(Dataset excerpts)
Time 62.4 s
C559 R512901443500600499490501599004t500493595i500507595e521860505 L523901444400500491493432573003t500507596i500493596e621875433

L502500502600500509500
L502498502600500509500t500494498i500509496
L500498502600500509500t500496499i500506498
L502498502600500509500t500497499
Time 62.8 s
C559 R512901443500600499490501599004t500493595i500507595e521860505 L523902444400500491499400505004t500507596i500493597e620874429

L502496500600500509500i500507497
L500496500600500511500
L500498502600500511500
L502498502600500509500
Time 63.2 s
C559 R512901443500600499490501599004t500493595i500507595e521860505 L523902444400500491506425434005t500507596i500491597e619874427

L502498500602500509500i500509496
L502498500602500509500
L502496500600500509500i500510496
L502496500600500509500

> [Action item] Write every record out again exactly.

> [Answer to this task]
Time 62.4 s
C559 R512901443500600499490501599004t500493595i500507595e521860505 L523901444400500491493432573003t500507596i500493596e621875433

L502500502600500509500
L502498502600500509500t500494498i500509496
L500498502600500509500t500496499i500506498
L502498502600500509500t500497499
Time 62.8 s
C559 R512901443500600499490501599004t500493595i500507595e521860505 L523902444400500491499400505004t500507596i500493597e620874429

L502496500600500509500i500507497
L500496500600500511500
L500498502600500511500
L502498502600500509500
Time 63.2 s
C559 R512901443500600499490501599004t500493595i500507595e521860505 L523902444400500491506425434005t500507596i500491597e619874427

L502498500602500509500i500509496
L502498500602500509500
L502496500600500509500i500510496
L502496500600500509500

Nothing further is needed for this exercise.